Какую логику, какую идею мы противопоставим идее эвдемонического согласия двух лиц? Долг? Какой? Против кого? Против светского общества! Что ему за дело, если мы никого не оскорбляем? «Vivons et laissons vivre» [107] . Мы добродушны, с нами весело, мы изящны даже; у нас в доме хорошо, еще приятнее от той свободы, которая в нем царствует… Не беспокойтесь, образованное общество ловких людей в этом роде не могло и не умело никогда казнить.
107
Живи и жить давай другим.
Лучшие поэты их воспевали, мыслители считали за честь бывать в их доме; им никто не отказывал во внешнем почете, если они умели быть полезными государству или приятными народу…
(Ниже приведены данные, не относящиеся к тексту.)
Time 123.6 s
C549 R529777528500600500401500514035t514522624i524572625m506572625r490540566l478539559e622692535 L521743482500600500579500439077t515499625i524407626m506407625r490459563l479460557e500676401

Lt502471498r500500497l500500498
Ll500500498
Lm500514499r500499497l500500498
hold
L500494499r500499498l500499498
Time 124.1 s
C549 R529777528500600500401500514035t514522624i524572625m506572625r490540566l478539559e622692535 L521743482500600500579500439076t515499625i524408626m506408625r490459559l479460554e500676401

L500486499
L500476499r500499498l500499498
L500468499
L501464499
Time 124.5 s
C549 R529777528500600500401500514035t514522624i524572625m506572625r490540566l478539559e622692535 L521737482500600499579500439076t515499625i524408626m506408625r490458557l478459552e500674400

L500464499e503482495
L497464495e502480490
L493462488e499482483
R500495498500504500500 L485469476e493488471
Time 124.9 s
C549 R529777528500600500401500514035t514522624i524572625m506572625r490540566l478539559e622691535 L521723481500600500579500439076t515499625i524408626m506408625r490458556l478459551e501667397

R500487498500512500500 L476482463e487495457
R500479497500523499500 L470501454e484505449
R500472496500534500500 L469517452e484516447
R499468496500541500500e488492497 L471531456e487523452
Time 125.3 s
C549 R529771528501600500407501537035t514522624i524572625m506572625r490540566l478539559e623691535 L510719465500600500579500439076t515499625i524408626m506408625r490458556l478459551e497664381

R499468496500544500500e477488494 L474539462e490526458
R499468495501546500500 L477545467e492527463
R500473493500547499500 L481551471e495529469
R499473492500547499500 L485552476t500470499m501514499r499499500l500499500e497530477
Какой еще долг? Долг относительно друг друга? По понятиям эвдемонической, прогрессивной религии, долг состоит лишь в том, чтобы сделать избранную подругу счастливой; надо стараться, чтобы она как можно веселее и приятнее провела молодость свою.
Что еще мы можем противопоставить идеалу такого веселого сожительства или требованиям фантазии, уже слишком широко и необузданно развитой?
Чувство чести? Это чувство условно, и сколько мы видим людей высокообразованных, но христиански неразвитых, которые за косой взгляд или грубое слово вызовут на поединок друга и в наше нерыцарское время, а скажи иному из этих светских людей в минуту полной искренности о чести его жены, и он, может быть, ответит тебе: «Ах, батюшка, ну что за честь? Жена моя, к несчастию, не хороша и не ловка, на нее никто и не смотрит… Какая там честь! Что за предрассудок!.. Est-ce qu’un homme distingu'e peut avoir le mauvais go^ut d’^etre bourgeoisement jaloux de sa femme legitime? [108] Это хорошо моему управляющему Карпу Федоровичу. Он ничего лучше своей Шарлотты Егоровны не видал. Так, разумеется, ему и она в диво».
108
Разве может приличный человек иметь такой дурной вкус – по-мещански ревновать свою законную жену?